David Graber, retired chief scientist for the Pacific West Region of the National Park Service, started his research career in Yosemite four decades ago, studying black bears. He said national parks such as Yosemite are a precious resource.
"How else would you study old-growth forests and animals?" he asked.
Extensive old growth
"Old growth," which is basically an undisturbed, mature forest, is watched carefully at the 63-acre Yosemite Forest Dynamics Plot. Magnificent sugar pine, white fir and red fir grow here.
Some trees in the plot are 5 or 6 feet in diameter. Some were seedlings in the early 1600s.
Led by Utah State University ecologist James Lutz, researchers are tracking 35,000 trees — each one of them — in the Forest Dynamics Plot near Crane Flat, at the western edge of Yosemite. The area was burned in the massive Rim fire last year.
Fire managers softened the blow of the Rim fire for the research plot by setting smaller back fires to eliminate brush that might have helped the blaze level everything. An estimated 12,000 trees died, but the research plot survived.

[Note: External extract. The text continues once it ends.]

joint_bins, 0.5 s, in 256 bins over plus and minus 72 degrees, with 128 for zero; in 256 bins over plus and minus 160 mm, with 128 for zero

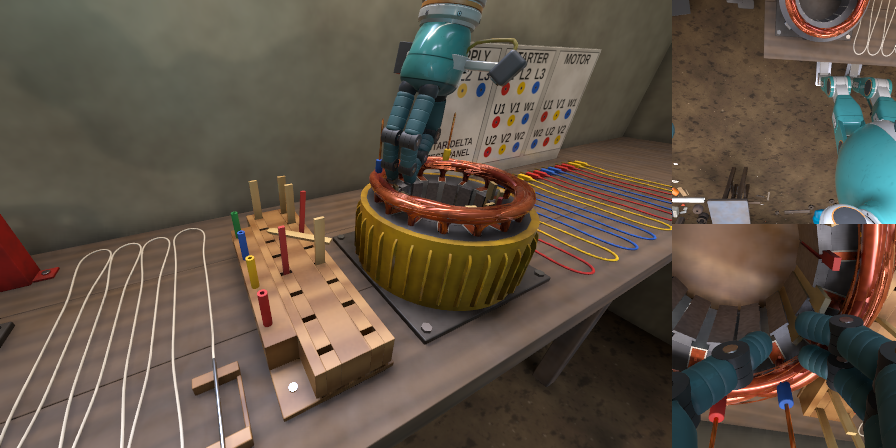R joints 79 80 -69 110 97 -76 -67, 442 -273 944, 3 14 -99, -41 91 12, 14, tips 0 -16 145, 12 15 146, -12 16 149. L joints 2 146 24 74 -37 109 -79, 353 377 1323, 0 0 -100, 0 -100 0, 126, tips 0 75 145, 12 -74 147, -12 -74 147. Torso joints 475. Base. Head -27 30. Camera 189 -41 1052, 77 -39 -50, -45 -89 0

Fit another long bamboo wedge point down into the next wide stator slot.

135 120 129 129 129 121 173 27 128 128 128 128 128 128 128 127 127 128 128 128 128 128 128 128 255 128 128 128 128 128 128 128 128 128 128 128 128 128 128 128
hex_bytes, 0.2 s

The blaze might have done some good for the ecosystem, researchers said. In its natural state, the Sierra needs smaller, brush-clearing fires every 10 to 25 years to keep forests open, healthy and growing. But for many decades, federal policies called for snuffing every fire, allowing choking vegetation to set the stage for larger, more destructive blazes such as the Rim fire.

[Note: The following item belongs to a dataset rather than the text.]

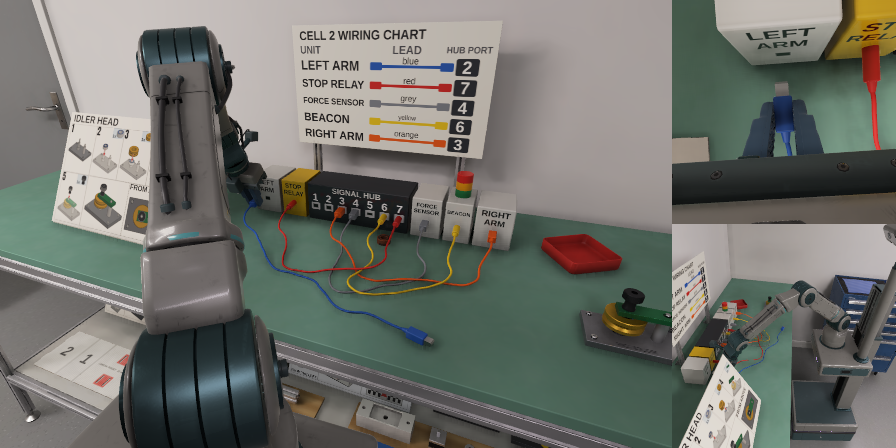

For decades, Yosemite has been among the leaders in researching fire's role in a healthy forest, advancing the idea of making forests safer with small, intentionally set fires.
Likewise, the Forest Dynamics Plot, one of less than 50 large, monitored forests in the world, will advance the understanding of old-growth forests and perhaps discover keys to protecting more of nature as the climate warms.
"The Forest Dynamics Plot is very large, very extensive old growth," said Lutz, who started the monitoring program in 2009. "It is absolutely phenomenal."
Don't look for quick scientific breakthroughs here on such issues as the increasing disappearance of large, old trees in old-growth areas. As part of the Smithsonian Institution Center for Tropical Forest Science network, the idea is to track these trees and find out their fate over time.
"It takes 500 years to grow some of these trees and sometimes only one storm to knock one over," said Lutz. "We want to be there each year for decades to do full pathology on trees and find out how they died."
Many creatures, such as the spotted owl and the cat-like Pacific fisher, depend on old-growth forests. Plant and insect communities have developed over centuries around the massive trees, snags and fallen wood, which can remain in the ecosystem for many decades.
What will happen to the forest as the climate warms? Trees could become more susceptible to bark beetle infestations. Some creatures may be forced to locate elsewhere.
"There's a lot we don't know about old-growth forest," Lutz said. "This kind of research takes time. That's why we have many researchers younger than I am to carry on as the decades pass."
Biodiversity a big deal?
Why should people care about old-growth forests, biodiversity and nature research? Scientists cite many reasons, but the simplest ones are often the most compelling.
Healthy air and water are at the top of the list. The forest is an elegant filter for the two most important parts of healthy human living. It makes the diverse, 400-mile Sierra ecosystem a high priority for California, scientists said.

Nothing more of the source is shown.